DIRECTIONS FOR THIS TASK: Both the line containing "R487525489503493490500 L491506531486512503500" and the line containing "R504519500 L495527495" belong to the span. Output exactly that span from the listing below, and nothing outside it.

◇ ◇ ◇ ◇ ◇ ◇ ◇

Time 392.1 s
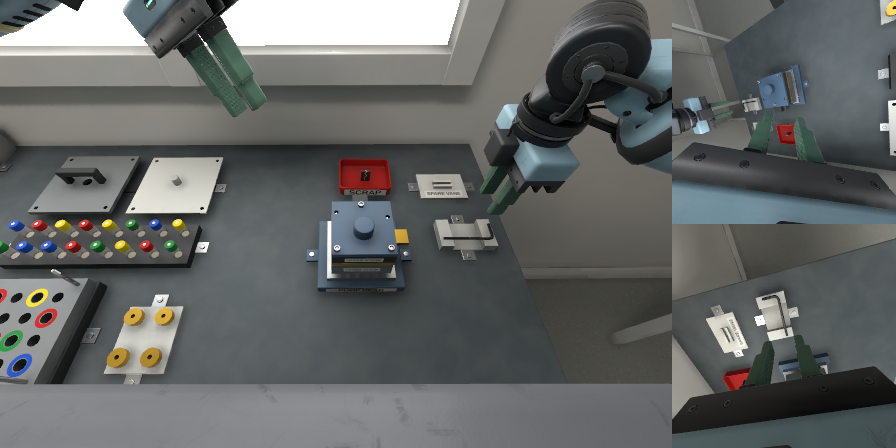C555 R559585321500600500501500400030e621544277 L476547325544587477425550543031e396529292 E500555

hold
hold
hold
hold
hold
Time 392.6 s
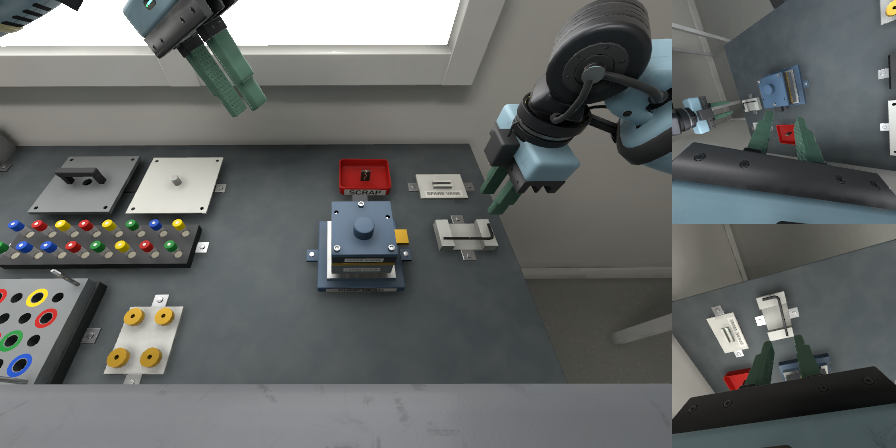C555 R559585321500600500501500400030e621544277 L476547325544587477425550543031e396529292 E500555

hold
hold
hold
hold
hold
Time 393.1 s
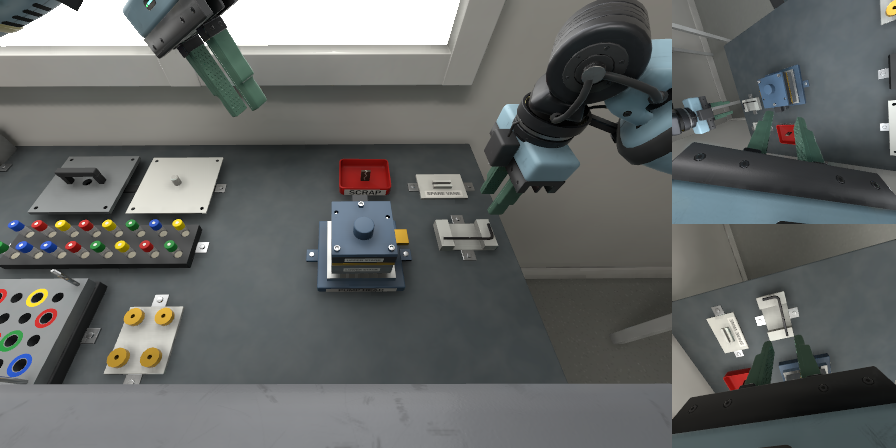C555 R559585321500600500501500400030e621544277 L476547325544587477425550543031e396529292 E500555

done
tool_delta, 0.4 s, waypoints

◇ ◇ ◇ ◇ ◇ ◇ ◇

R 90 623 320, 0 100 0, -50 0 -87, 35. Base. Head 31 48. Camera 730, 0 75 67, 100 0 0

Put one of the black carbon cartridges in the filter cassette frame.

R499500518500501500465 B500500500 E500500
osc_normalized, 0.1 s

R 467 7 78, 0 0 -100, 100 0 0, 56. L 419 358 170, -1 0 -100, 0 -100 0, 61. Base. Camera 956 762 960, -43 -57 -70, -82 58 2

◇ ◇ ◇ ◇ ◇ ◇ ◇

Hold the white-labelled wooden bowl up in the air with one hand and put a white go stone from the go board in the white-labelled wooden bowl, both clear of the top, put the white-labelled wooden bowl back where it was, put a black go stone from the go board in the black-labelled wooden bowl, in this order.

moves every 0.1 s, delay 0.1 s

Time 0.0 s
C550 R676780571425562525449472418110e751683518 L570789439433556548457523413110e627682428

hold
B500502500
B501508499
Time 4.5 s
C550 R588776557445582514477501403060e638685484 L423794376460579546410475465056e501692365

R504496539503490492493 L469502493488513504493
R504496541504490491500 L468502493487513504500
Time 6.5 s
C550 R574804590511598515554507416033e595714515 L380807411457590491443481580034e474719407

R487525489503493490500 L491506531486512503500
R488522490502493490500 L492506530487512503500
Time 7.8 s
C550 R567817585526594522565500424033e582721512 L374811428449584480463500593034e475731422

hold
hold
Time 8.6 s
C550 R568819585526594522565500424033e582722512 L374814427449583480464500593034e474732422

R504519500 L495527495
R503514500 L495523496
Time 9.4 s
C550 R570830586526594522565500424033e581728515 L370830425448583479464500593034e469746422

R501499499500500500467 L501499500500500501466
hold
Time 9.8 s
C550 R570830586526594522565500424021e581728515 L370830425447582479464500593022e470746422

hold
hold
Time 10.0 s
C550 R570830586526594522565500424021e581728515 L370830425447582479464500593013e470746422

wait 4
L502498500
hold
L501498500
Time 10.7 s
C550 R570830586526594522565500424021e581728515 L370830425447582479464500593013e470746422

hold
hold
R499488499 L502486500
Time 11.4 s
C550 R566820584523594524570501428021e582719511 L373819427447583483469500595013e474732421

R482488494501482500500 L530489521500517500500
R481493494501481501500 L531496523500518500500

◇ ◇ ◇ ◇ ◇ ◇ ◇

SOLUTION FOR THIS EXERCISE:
R487525489503493490500 L491506531486512503500
R488522490502493490500 L492506530487512503500
Time 7.8 s
C550 R567817585526594522565500424033e582721512 L374811428449584480463500593034e475731422

hold
hold
Time 8.6 s
C550 R568819585526594522565500424033e582722512 L374814427449583480464500593034e474732422

R504519500 L495527495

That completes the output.